La vista es insoportable, varios frascos dispuestos a lo largo de los estantes, cada uno albergando un órgano diferente, sostenido por hierro y sumergido en una mezcla efervescente de alcohol y sangre. La mayoría son corazones, pero algunos tienen otros órganos, extrañas adiciones que los hacen aún más siniestros. Yoriichi no puede evitar sentir una arcada subiendo por su garganta, la bilis amenazando con derramarse fuera de sus labios. Recuperándose lo mejor que puede, inspecciona los frascos, tratando de encontrar alguna explicación para semejante cosa.

Los corazones se han estado fermentando en sus propios jugos, la putrefacción visible y el olor repugnante. También es capaz de vislumbrar dedos amputados, lenguas cortadas y ojos que parecen estar fijados en él de forma directa. Aquello es tan terrible que incluso a Yoriichi le cuesta trabajo contener el impulso de vomitar de nuevo.

De repente, su oído capta un gruñido bajo acompañado de sonidos húmedos y crujidos de huesos. Intrigado, voltea para encontrarse con una criatura similar al lobo al que había derrotado antes.

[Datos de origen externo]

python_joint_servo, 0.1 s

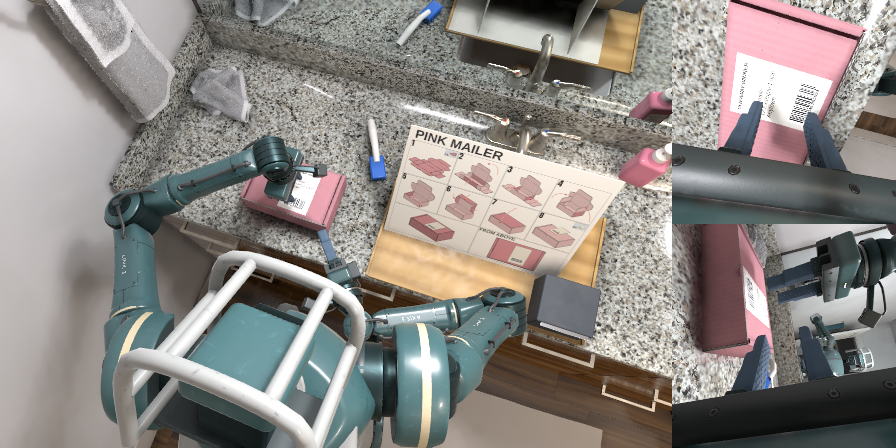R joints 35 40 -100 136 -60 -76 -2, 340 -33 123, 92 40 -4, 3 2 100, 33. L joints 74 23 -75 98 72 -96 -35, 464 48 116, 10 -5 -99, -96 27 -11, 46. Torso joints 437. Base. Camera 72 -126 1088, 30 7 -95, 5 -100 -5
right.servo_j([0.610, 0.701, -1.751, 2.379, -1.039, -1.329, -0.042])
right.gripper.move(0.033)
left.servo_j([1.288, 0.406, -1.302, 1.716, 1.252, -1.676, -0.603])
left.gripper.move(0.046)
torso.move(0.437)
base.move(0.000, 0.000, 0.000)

La bestia está ensangrentada, en parte por el hombre que yace debajo de ella, con el pecho desgarrado y la garganta desollada. El hombre en cuestión es el mismo que había estado sentado en una silla de ruedas, cuyos ojos estaban cubiertos con un trapo ajado. La sangre que cubre al monstruo y el resto del suelo pertenece en gran parte a él, con sus brazos y pecho destrozado en profundidad, con la carne en tiras irregulares, como si hubieran sido atravesados en lugar de cortados por un cuchillo afilado. Mientras el lobo se cierne sobre el cadáver reciente, sus ojos se posan en Yoriichi, absolutamente hambrientos ante la posibilidad de obtener una nueva presa. Con secciones de su cuerpo cubiertas de sangre y algunos cortes aún frescos, la criatura muestra una ferocidad que parece provenir del mismo infierno.

Sin embargo, a pesar de no tener su katana a mano y sentirse extremadamente débil, con un cuerpo magullado y dolorido, Yoriichi no vacila ni por un instante, clavando sus pies en el suelo y cargando hacia la criatura, asestándole un golpe con los puños enguantados, escuchando un crujido repugnante al tiempo que evade sus garras con una agilidad sobrenatural. La necesidad de proteger a aquellos indefensos, incluso si ya es demasiado tarde, lo empuja a seguir adelante hasta la última consecuencia.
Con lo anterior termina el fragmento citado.